说完指了指地上的陈西林,“你们记住,我黎晖这里只有功劳,没有苦劳。我要你们做事,动动脑子!只会打架的话,我要一帮中学生就够了!”
说完这些,黎晖把烟头扔在地上,转身出了病房。黎晖前脚刚走出去,陈东林就赶紧把弟弟从地上周起来,又把床垫安回去,陈西林这才又躺下去,陈东林按了半天呼叫铃,刚刚那几位小护士却一个也不进来,陈东林拉开门,冲着护士站喊,“都他妈是聋子啊,立即给老子滚进来!”
李石把黎晖送到门口,黎晖掏出手机给路云平打电话,不一会儿路云平的车子就到了,黎晖开车门上去,自始至终没有搭理李石他们一句。

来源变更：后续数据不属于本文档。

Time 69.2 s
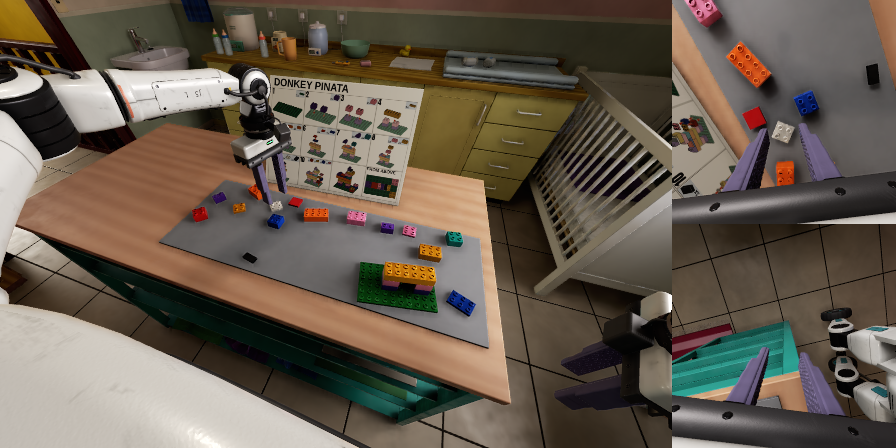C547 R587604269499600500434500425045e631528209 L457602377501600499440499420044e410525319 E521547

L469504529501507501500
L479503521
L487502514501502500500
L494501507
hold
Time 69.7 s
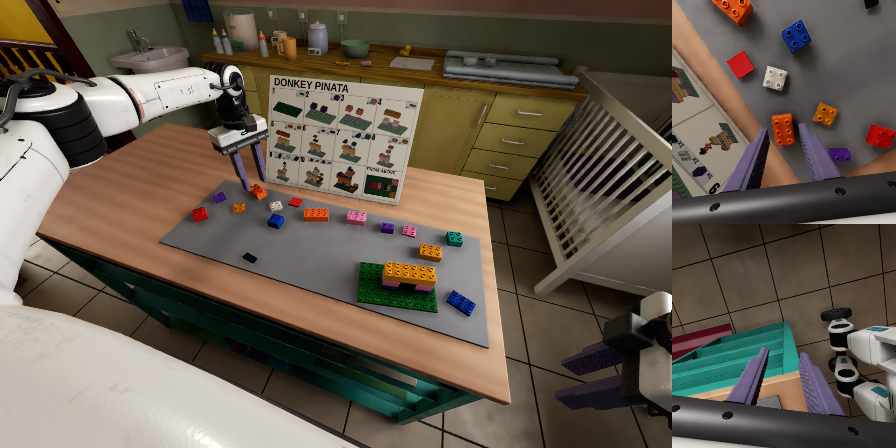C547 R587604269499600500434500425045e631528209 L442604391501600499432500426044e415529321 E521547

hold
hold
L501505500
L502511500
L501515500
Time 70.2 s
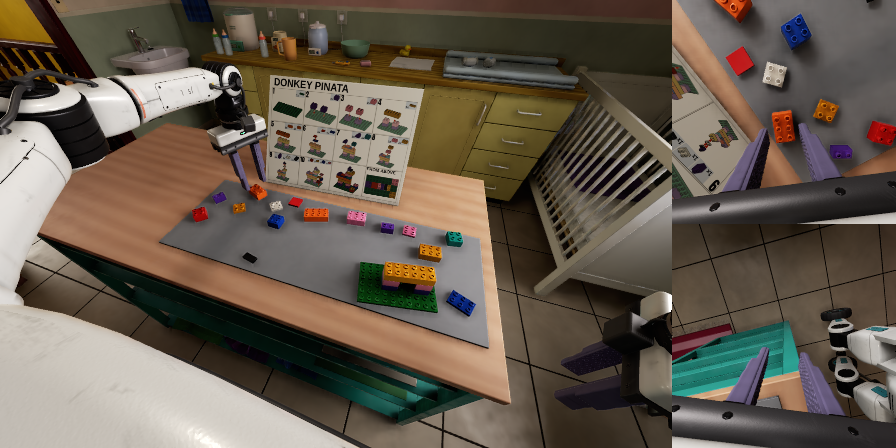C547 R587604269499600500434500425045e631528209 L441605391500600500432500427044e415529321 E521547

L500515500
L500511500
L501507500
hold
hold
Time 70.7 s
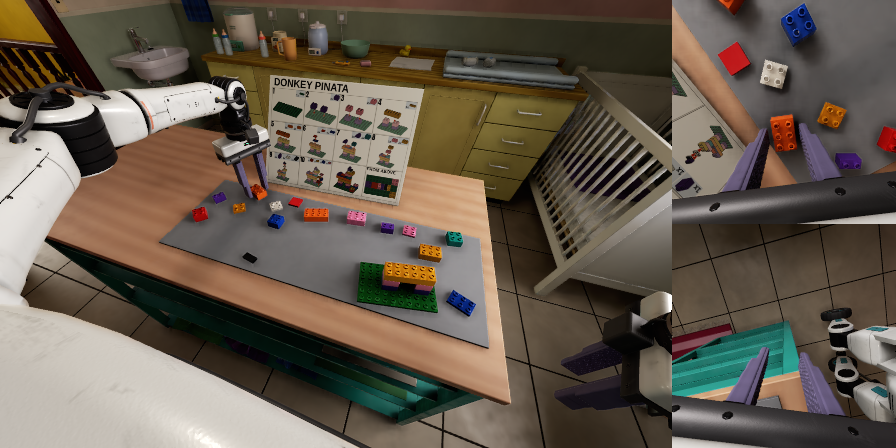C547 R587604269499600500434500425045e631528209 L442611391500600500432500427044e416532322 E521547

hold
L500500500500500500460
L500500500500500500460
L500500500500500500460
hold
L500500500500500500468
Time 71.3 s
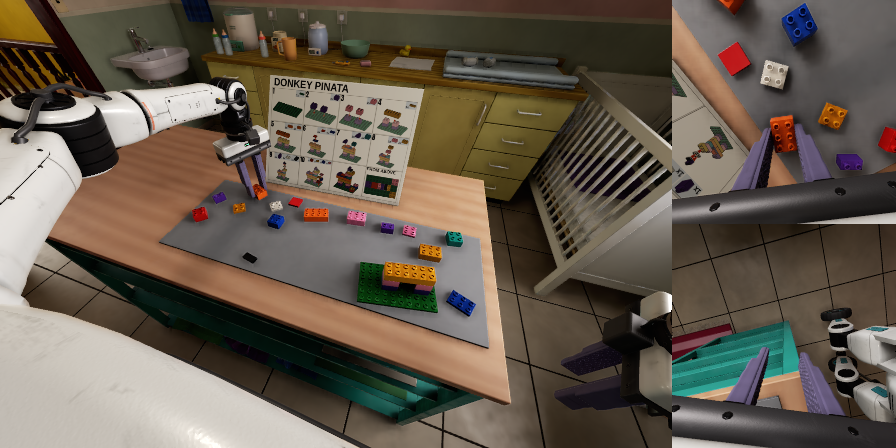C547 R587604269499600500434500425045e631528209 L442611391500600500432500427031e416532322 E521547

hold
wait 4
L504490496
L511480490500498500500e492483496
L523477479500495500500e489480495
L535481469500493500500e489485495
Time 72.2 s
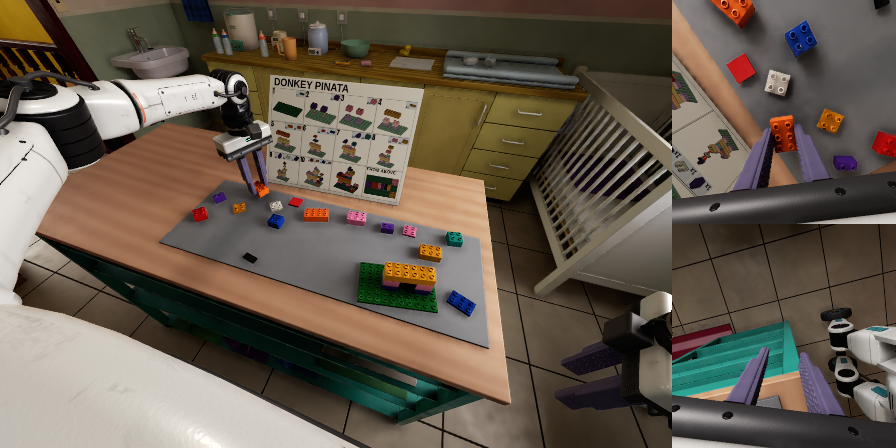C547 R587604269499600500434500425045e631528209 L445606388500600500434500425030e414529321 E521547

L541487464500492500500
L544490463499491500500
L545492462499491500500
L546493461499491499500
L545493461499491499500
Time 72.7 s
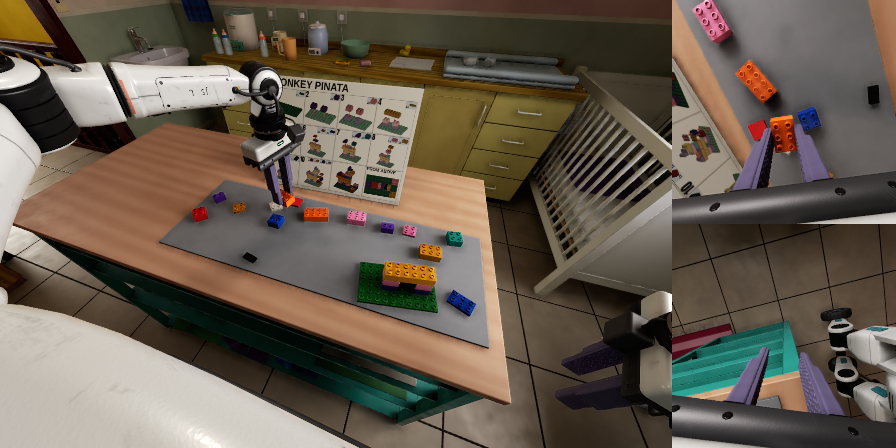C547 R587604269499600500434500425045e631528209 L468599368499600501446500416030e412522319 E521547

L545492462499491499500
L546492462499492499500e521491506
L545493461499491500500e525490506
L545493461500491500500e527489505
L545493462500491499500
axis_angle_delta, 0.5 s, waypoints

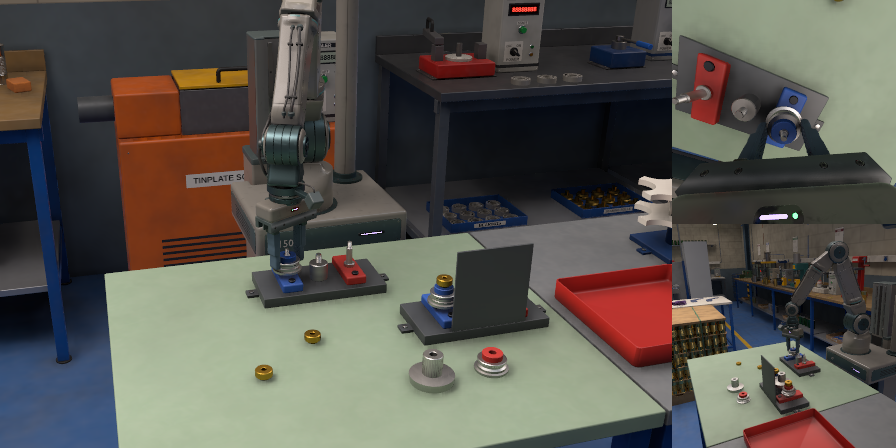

李石灰头土脸的回病房区,刚一上楼就听见陈东林的声音了,他加快脚步走到护士站,敲了敲柜台面,那俩值班的才抬起头,李石二话不说,掐住其中一个的后脖子,愣从柜台后面给拽了出来,就这么拖着往病房走,另外一个吓坏了,收拾了东西赶紧跟在后面。